Learn more about scratchboard and
see a demo of Ann's drawing process
What is Scratchboard?
Scratchboard is a special type of drawing surface that consists of a board base (paper or wood) and a thick surface coating of specially prepared hard white chalk or clay. It was invented about 100 years ago to replace the tedious technique of wood and metal engraving for illustrations. Ink is applied to the scratchboard’s chalk surface with a brush or pen. The ink can then be removed where desired with any sharp tool, creating a white mark or line by exposing the white surface underneath the ink. Black scratchboard is also available - it’s the same surface, but it has already been completely coated with black ink.
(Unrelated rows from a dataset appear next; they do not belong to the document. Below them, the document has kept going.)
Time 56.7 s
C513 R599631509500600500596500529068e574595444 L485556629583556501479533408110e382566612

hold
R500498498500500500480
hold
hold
I fell in love (I’m not exaggerating) with scratchboard when I took a workshop at an illustrator’s conference. The workshop was taught by Trudy Nicholson, a wonderful illustrator and fellow member of the Guild of Natural Science Illustrators (GNSI). I had been drawing with pen and ink for many years, and enjoyed it immensely - I liked the challenge of rendering a subject using just black and white. The problem with pen and ink, though, is that once the ink is on the paper, it’s there for good. Changes are very difficult to make. If the drawing is for print reproduction, corrections can be made, but they’re still visible on the original. With scratchboard however, the thickness of the coating allows for many revisions. Using scratchboard as a drawing surface for pen & ink also allows for a greater variation of line and value and creation of finer detail than a paper surface does. For example, I can scratch a white whisker on a black area with the thin edge of a knife. Trying to draw that in pen and ink on paper would require drawing black around the white whisker to leave the paper showing through - that’s very difficult to do!
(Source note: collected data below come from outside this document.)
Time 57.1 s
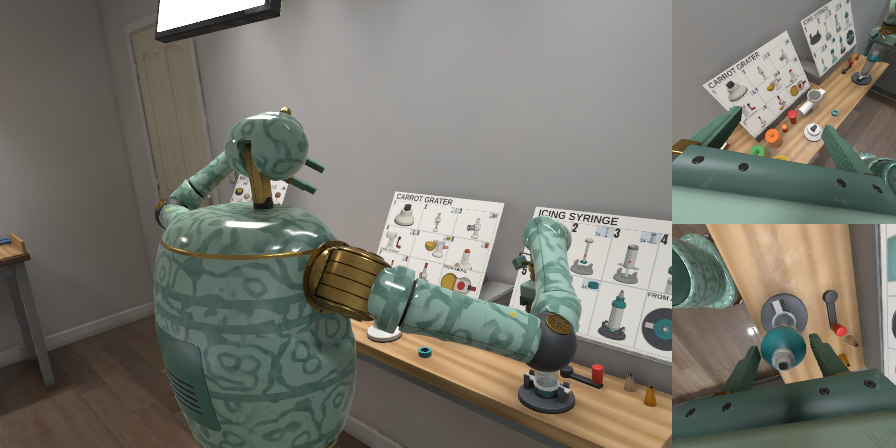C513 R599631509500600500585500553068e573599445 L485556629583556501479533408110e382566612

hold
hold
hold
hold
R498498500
Scratchboard is a wonderful and forgiving surface on which to work, allowing the artist to make changes easily and to “interact” with the surface. Drawings rendered in pen & ink on scratchboard also reproduce very well; even though there are areas that appear gray, everything’s really in black and white.
The demo examples that follow are from a portion
of a drawing (in progress) of a yellow warbler in a willow.
For Steps 2 & 3, click on the images to see larger images
On white scratchboard, after transferring the image, I use a brush to apply black India ink to all the areas that will be medium to dark in value. I prefer to use white scratchboard instead of black scratchboard, because if I used the black, I would have to scrape the pre-coated ink away from all the areas that I want to be white or light in value. There will be very few completely black areas on the finished drawing, and nearly all of my drawings have a clean white background.
With an X-acto knife (#16 blade), I scratch away ink to create cross-hatch lines. This will start to change the values of some of the dark areas.
A Note About
My Pet Portraits
If you've seen my pet portraits, you'll notice that many of them have graduated grey tones. To get that look I use a technique similar to that described above, but in addition to full strength ink I add washes of ink to the scratchboard. To get the washes, I dilute ink with water in various amounts to get 3 or 4 different shades of grey. I paint full-strength ink on the darkest parts and fill in the rest of the portrait with different shades of grey (even the white areas are painted a very light grey to provide some contrast for scratching in the whites). This provides my value study/road map. I then work over the portrait with a knife to soften and blend the tones and define the fur direction. Then I'll add more ink and ink washes where necessary. From there, I'll alternate between the knife and ink/ink washes until the portrait is complete.